第3章 譲れないマシュマロ【氷室辰也&紫原 敦】
え、俺がナナちんを好き?
でも俺、今まで好きな子いたことないからわかんねー。
俺は自分の胸に手を当てて考えていると、劉ちんがイライラし始めて口調がちょっと荒くなる。
「…敦、お前は葛城といるとそのゆる顔がいつもより緩んでるし、自然と笑顔になってることが多い。それにお前が葛城以外の女子と話してるのを見た事がないアルよ」
「劉ちん…」
確かに劉ちんの言ってること、的を得てるかもしれない。俺は下を向いて今までナナちんと過ごした日々を思い出す。

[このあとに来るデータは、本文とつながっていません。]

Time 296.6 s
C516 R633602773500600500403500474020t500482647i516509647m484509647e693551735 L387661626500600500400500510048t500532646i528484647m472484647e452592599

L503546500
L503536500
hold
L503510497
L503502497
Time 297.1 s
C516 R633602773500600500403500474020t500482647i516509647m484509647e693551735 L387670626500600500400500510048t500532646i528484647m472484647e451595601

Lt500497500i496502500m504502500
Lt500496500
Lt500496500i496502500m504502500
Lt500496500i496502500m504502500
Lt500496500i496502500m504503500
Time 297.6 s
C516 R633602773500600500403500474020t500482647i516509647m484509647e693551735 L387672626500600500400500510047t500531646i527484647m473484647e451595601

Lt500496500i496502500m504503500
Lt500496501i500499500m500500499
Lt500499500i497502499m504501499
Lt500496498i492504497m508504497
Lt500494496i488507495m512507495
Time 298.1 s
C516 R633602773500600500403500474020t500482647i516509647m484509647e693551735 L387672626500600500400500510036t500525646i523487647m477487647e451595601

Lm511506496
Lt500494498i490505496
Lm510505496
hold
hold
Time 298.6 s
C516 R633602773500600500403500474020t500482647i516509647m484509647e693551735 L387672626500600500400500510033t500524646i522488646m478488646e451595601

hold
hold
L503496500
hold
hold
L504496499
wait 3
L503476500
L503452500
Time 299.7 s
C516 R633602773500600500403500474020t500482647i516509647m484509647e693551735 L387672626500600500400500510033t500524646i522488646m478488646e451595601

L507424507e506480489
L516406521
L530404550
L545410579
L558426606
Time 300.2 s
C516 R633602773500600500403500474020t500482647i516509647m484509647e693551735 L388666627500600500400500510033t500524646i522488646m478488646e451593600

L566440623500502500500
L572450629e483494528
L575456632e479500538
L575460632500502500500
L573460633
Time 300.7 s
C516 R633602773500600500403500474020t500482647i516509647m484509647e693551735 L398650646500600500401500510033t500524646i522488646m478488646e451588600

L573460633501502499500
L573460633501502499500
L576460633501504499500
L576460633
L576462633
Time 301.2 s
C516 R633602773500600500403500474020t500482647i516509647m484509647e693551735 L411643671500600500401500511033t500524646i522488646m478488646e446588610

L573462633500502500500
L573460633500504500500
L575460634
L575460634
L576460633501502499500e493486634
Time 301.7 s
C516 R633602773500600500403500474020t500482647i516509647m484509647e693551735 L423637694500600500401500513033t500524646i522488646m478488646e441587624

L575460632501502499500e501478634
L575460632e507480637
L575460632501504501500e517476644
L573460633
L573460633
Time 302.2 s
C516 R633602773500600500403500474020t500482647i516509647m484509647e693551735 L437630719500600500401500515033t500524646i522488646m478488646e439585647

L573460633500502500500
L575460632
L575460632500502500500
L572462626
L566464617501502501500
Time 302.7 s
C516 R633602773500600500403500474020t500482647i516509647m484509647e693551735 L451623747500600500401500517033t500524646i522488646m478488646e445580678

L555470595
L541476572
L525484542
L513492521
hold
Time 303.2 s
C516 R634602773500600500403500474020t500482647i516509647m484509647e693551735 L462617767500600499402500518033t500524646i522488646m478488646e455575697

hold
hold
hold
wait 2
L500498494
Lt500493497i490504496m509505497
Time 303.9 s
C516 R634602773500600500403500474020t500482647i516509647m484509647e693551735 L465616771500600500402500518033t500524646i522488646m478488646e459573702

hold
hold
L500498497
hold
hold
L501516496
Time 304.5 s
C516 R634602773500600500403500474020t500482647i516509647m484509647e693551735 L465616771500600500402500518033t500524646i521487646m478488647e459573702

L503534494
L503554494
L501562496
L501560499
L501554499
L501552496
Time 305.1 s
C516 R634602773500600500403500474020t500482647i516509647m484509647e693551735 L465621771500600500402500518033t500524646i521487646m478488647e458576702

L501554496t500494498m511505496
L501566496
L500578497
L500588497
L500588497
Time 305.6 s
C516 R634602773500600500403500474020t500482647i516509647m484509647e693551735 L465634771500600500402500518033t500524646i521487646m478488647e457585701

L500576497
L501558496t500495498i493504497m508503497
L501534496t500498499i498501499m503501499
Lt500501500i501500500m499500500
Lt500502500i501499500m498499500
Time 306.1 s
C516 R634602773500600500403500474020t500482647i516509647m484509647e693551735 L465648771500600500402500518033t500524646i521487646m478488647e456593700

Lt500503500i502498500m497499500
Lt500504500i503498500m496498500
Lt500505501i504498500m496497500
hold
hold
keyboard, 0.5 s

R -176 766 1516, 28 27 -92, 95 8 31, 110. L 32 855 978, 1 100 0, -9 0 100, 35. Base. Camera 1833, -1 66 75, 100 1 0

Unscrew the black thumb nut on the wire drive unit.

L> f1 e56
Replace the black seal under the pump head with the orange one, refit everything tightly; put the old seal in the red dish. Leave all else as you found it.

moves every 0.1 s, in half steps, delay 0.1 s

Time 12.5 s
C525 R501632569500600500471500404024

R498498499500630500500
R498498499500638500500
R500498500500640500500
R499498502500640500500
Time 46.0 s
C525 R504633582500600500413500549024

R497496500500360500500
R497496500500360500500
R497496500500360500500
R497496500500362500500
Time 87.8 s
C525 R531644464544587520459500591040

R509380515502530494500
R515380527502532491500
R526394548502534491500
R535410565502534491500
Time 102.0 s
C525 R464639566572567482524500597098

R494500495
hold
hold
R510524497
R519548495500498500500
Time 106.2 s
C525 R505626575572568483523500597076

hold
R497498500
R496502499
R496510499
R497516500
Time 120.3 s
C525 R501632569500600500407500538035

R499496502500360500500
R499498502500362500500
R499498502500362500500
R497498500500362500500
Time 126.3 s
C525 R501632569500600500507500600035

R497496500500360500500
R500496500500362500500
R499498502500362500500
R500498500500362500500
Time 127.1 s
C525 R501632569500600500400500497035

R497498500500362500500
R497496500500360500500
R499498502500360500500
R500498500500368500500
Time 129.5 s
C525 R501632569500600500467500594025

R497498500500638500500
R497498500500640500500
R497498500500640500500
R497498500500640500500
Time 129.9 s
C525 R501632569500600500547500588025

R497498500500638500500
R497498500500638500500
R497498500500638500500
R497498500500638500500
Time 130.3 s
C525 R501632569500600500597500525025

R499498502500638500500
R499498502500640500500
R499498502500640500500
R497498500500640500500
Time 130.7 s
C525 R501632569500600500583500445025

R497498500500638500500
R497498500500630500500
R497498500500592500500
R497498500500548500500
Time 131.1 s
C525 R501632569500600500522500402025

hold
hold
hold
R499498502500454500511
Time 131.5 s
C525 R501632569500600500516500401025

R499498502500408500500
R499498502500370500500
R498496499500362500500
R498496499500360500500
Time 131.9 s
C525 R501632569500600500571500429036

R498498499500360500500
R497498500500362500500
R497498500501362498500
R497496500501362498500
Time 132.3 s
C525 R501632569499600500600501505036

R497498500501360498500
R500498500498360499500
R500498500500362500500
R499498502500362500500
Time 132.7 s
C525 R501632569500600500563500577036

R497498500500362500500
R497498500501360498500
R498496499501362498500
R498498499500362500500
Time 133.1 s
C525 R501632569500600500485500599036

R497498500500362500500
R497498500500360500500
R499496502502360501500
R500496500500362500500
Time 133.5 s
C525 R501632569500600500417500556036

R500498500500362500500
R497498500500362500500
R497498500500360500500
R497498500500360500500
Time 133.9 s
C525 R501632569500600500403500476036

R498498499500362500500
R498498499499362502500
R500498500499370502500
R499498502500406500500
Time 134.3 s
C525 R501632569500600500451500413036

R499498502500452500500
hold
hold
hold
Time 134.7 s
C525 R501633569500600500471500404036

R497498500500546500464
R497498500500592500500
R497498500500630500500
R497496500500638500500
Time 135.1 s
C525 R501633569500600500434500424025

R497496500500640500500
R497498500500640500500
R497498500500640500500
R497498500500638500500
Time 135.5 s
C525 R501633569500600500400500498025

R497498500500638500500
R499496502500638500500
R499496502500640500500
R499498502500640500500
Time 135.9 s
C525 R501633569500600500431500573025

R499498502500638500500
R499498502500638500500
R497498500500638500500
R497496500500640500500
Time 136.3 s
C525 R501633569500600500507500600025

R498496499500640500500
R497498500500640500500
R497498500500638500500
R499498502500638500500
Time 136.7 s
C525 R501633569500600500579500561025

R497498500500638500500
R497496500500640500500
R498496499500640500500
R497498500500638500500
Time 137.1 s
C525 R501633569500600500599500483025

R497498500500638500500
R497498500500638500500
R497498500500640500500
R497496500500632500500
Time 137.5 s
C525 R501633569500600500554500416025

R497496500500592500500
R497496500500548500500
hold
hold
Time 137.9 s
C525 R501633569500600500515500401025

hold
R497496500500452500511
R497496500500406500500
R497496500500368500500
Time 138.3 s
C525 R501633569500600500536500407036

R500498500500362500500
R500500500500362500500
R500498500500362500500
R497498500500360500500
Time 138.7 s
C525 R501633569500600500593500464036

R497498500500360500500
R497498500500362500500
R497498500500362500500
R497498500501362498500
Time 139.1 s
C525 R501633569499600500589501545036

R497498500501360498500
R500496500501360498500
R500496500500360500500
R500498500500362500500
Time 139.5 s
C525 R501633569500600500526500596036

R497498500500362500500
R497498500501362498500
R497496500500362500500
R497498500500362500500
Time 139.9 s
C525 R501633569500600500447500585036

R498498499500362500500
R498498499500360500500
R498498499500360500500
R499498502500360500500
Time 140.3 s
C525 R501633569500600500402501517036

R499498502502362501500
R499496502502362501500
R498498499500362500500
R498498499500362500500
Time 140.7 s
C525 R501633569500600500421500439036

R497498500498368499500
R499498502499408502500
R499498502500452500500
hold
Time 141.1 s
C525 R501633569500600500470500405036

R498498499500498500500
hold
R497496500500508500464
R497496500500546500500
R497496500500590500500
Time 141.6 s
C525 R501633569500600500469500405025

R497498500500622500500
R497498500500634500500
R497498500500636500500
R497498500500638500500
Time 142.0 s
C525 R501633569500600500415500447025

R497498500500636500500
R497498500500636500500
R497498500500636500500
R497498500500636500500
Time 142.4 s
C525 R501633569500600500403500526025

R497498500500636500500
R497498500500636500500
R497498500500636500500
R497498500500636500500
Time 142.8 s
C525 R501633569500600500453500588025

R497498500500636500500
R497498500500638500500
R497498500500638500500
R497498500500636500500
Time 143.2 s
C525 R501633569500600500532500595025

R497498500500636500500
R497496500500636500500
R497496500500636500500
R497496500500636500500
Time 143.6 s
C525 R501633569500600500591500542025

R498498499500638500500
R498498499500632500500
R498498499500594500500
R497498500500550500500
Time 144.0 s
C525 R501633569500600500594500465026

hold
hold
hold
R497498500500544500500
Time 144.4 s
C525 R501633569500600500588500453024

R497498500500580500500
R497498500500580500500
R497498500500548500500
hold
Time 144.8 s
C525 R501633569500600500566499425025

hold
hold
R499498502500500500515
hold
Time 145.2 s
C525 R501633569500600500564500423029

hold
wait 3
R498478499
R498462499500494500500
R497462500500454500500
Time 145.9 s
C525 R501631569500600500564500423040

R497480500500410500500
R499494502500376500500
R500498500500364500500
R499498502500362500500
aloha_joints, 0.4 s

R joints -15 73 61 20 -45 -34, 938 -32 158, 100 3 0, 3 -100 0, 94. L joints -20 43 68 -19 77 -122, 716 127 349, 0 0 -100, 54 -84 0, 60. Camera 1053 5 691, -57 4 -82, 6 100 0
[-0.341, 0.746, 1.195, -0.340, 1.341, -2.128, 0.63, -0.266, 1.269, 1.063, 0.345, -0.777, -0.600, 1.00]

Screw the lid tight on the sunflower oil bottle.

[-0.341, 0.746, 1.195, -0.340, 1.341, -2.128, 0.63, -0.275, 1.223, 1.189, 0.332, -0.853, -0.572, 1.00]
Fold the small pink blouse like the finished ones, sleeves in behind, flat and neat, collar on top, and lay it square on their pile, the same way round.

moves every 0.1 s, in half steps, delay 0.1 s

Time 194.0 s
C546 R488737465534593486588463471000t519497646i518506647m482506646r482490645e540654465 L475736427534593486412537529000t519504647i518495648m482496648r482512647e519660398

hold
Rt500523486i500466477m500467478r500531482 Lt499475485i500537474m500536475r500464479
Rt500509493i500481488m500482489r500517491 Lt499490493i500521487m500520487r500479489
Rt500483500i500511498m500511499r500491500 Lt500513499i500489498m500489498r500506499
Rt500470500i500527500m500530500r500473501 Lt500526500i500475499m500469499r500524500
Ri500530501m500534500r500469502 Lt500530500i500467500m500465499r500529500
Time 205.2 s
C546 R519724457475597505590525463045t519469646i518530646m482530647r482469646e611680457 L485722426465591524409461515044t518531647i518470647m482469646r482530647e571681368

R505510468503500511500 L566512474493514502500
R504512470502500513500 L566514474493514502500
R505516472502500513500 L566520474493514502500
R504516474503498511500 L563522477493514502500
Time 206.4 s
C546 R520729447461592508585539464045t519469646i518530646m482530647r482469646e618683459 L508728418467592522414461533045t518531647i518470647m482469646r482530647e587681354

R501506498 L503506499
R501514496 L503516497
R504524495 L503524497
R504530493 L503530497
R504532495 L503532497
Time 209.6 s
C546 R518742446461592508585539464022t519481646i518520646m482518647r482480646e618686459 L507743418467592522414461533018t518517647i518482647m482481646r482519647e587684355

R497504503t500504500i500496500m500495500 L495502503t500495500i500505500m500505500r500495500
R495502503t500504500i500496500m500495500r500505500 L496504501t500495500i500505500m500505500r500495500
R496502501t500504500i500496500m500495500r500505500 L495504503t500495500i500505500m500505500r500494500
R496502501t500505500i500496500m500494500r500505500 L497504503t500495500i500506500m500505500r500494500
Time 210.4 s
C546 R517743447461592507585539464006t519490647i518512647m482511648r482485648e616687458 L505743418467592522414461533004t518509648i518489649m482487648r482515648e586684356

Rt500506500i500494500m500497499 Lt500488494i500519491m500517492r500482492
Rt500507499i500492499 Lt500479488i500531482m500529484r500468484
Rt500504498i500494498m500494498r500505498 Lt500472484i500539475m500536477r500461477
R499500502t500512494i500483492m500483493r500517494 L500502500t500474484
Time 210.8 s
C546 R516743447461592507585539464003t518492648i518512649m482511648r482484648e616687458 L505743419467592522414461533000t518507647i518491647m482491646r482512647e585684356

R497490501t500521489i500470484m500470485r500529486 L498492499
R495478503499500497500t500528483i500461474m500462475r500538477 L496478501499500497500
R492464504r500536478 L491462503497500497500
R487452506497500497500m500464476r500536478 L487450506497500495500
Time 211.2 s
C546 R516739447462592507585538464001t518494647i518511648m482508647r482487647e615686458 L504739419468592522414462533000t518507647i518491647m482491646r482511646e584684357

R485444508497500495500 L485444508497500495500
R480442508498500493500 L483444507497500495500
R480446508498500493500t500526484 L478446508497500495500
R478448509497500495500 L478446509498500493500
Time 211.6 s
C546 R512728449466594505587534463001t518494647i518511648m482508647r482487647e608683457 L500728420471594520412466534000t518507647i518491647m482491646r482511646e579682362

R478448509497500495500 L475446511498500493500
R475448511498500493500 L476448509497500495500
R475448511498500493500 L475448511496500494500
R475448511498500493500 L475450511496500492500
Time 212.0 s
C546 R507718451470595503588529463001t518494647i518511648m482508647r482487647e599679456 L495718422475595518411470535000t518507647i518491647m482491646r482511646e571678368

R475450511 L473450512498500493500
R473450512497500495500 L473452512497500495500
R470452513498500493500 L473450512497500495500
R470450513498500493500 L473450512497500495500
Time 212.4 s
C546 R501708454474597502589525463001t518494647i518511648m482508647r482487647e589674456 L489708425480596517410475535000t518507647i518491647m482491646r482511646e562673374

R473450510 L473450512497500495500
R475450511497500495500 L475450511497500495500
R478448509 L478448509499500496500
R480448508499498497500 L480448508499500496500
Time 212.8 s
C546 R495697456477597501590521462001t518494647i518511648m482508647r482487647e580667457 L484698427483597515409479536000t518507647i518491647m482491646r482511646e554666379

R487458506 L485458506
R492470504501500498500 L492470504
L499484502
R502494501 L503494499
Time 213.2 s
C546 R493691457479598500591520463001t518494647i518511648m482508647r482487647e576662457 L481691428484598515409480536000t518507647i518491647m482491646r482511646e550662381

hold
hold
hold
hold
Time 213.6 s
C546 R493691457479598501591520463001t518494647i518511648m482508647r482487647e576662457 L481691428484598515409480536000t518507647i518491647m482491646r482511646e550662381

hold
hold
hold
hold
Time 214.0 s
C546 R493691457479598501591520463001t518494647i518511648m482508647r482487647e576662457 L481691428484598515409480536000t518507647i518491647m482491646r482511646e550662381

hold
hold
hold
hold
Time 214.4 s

いつかの部活帰りに駄菓子屋で出くわして、そっから毎日の様に会って少しずつ喋るようになって…。
まぁ大体お菓子の話題が多かったけど。
ナナちんが俺の好きなまいう棒沢山くれたり、チュッパチョップスを幸せそうに舐めたりしてて。
そん時に見せてくれたナナちんのはちきれんばかりの笑顔が、何だか膨らました風船ガムみたいで可愛いな、って思ったり…。
そしたらいつの間にか俺、ナナちんの隣にいるのが日課になってたんだ。
「…劉ちん、なんか珍しくいい事言ったじゃん。ちょっと行ってくるわ」
「おい!!珍しくとは余計アルよ!!」
劉ちんを後にして俺は海から上がる。
ナナちんが喜ぶかと思って先にイチゴ味のカキ氷を買ってから、うずくまる彼女の隣に座る。
「ナナちーん、一緒にカキ氷食べよーよ」
ナナちんの目の前にカキ氷を差し出すと、彼女は目を見開いて俺を不思議そうに見た。